Although I like to share tidbits, I am typically reserved with what happens in my life especially behind the scenes. I am making this piece as a reflection of my 2020 timeline, making this an exemption (planning pun intended) to my normal lack of sharing.
Things were not very complicated in the beginning of the year. I knew in February that I was going to land a job and be moving somewhere away from home by May. Not too long after, Covid-19 broke out in the states, we were asked to leave campus and head back home. Mind you, this was the week after spring break, with a deadline of March 29 to be out. That deadline was soon pushed forward almost a week cutting my goodbyes, packing time, and moving time to a much shorter 24-hour window. Then came the limited teaching, learning, studying, and applications of trying to accommodate all in-person classes to a different time zone five and a half hours away. I always struggled with online courses, but this was a whole different level of challenges. It did eventually smooth itself over, and whatever difficulties were faced were accommodated with equally struggling professors and their understanding and forgiving flexibility.
Those complications became much deeper when my classmates and I received the news of no more graduation. Yes, I am part of the uniquely adaptive BUPD class of 2020. Unfortunately for us, the only real thing to show for it is our diploma and its sleeve; no photos, no speeches, no last second memories, and no celebratory closures. That is still somewhat of a sore part of this year, but as time continued, it proved that it would not be the worst of it. Cities and firms naturally had closed, shifted budgets, delayed applications, or even been removed positions entirely. This was one thing I had not really planned or expected to happen, especially within the plentiful planning realm.

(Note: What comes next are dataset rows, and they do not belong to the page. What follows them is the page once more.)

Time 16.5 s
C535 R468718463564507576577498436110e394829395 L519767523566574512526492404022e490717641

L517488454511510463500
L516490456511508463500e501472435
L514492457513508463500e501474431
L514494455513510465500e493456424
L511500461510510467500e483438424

Yet again, things became more complicated. Enter the Black Lives Matter movement. One thing I believe to have happened is that being confined indoors and plastered to TVs and phones, Americans began to see the issues that people of color (specifically black people) have faced for years. We as planners have the AICP Code of Ethics as our obligation, sure, but to me it goes beyond just the simplicity of a code; it is morals. I found this part of the timeline the most emotionally exhausting, with a constant lingering anxiety for what was next. It was this constant mental battle to try and explain with what education I have gained, to help people see and understand what the black community has faced over the years. How systemic and systematic racism is, and always has been, alive within our country. I continually am frustrated with the world’s lack of empathy, compassion, and understanding, but I am optimistic for change.
But, again, the year gets even more complicated. In this part of the timeline Covid-19 no longer becomes a news article or TV broadcast, it becomes symptoms, tests, phone calls, hospital stays, and then a funeral. It struck my family quite hard, aunts, uncles, cousins, and unfortunately, a grandfather. A family that cannot hug or be in proximity to one another, but one that must comfort each other with just the looks on our faces. It is not something I would have ever imagined happening in 2020, but it did. Seeing your grieving family and only being able to just watch them, is hard. What is even harder is being unable to attend your own father, uncle, cousin’s funeral because you contracted the virus.
But it gets more complicated. Insert hurricane force winds in the Midwest, insert election propaganda, more discrimination, more racism, more environmental hazards, more natural disasters, rising covid numbers, unemployment, homelessness… oh, and now I became a statistic. I have Covid-19.
In short, 2020 has been complicated.